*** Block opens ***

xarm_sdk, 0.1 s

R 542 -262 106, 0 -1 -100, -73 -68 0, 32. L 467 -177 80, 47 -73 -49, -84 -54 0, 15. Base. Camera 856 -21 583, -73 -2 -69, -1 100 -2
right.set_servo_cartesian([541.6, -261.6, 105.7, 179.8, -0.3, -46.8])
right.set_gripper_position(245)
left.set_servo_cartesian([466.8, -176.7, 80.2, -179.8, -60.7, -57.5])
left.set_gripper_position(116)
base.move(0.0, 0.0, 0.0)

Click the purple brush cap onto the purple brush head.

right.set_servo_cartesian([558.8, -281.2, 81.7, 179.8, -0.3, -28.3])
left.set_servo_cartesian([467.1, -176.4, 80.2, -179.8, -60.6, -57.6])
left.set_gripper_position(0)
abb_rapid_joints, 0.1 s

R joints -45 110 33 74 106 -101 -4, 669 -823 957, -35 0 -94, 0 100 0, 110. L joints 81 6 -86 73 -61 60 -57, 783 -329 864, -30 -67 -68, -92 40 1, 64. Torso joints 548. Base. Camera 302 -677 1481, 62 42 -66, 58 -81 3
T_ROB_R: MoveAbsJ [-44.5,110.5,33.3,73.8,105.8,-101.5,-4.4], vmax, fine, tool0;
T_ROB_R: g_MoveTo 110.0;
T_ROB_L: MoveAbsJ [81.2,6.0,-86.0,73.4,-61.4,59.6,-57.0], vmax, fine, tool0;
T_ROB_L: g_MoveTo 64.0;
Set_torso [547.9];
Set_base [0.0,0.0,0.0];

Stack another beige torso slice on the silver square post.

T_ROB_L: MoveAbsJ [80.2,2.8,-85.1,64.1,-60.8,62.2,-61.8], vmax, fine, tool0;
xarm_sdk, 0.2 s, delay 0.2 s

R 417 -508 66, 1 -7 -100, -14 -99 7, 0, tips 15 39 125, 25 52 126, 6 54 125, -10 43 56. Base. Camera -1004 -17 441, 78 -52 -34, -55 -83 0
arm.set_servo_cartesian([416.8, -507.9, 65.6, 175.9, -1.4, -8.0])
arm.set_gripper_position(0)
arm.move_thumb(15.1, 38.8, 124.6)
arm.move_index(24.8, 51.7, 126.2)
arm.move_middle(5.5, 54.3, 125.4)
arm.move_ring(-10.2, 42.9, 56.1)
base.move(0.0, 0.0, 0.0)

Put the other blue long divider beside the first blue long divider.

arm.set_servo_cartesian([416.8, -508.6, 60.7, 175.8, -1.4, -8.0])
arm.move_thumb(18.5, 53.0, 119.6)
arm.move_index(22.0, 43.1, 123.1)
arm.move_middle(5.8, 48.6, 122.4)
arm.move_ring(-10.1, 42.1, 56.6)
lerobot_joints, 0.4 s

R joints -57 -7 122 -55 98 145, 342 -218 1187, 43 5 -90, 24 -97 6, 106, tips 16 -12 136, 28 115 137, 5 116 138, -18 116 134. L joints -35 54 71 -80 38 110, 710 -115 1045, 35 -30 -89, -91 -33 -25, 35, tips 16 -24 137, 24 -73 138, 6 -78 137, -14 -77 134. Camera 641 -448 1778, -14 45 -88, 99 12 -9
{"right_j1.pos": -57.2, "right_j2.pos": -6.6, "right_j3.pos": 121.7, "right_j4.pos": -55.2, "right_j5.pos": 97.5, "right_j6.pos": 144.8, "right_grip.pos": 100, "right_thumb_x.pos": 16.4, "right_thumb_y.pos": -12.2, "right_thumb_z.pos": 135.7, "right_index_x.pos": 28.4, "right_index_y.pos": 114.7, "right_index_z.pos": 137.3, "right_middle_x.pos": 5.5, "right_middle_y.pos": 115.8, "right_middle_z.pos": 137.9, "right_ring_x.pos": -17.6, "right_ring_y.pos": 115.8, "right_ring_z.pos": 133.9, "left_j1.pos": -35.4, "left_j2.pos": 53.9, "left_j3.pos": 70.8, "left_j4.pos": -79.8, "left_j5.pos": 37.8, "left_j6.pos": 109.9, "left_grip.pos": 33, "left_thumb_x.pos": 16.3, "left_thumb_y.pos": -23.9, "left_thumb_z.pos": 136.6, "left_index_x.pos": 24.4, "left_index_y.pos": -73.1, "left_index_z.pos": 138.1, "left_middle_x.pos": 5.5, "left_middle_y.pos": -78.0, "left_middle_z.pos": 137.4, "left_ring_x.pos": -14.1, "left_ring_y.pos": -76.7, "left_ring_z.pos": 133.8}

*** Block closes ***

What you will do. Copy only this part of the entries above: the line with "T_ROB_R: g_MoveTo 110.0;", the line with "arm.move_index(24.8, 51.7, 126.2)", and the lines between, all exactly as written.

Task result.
T_ROB_R: g_MoveTo 110.0;
T_ROB_L: MoveAbsJ [81.2,6.0,-86.0,73.4,-61.4,59.6,-57.0], vmax, fine, tool0;
T_ROB_L: g_MoveTo 64.0;
Set_torso [547.9];
Set_base [0.0,0.0,0.0];

Stack another beige torso slice on the silver square post.

T_ROB_L: MoveAbsJ [80.2,2.8,-85.1,64.1,-60.8,62.2,-61.8], vmax, fine, tool0;
xarm_sdk, 0.2 s, delay 0.2 s

R 417 -508 66, 1 -7 -100, -14 -99 7, 0, tips 15 39 125, 25 52 126, 6 54 125, -10 43 56. Base. Camera -1004 -17 441, 78 -52 -34, -55 -83 0
arm.set_servo_cartesian([416.8, -507.9, 65.6, 175.9, -1.4, -8.0])
arm.set_gripper_position(0)
arm.move_thumb(15.1, 38.8, 124.6)
arm.move_index(24.8, 51.7, 126.2)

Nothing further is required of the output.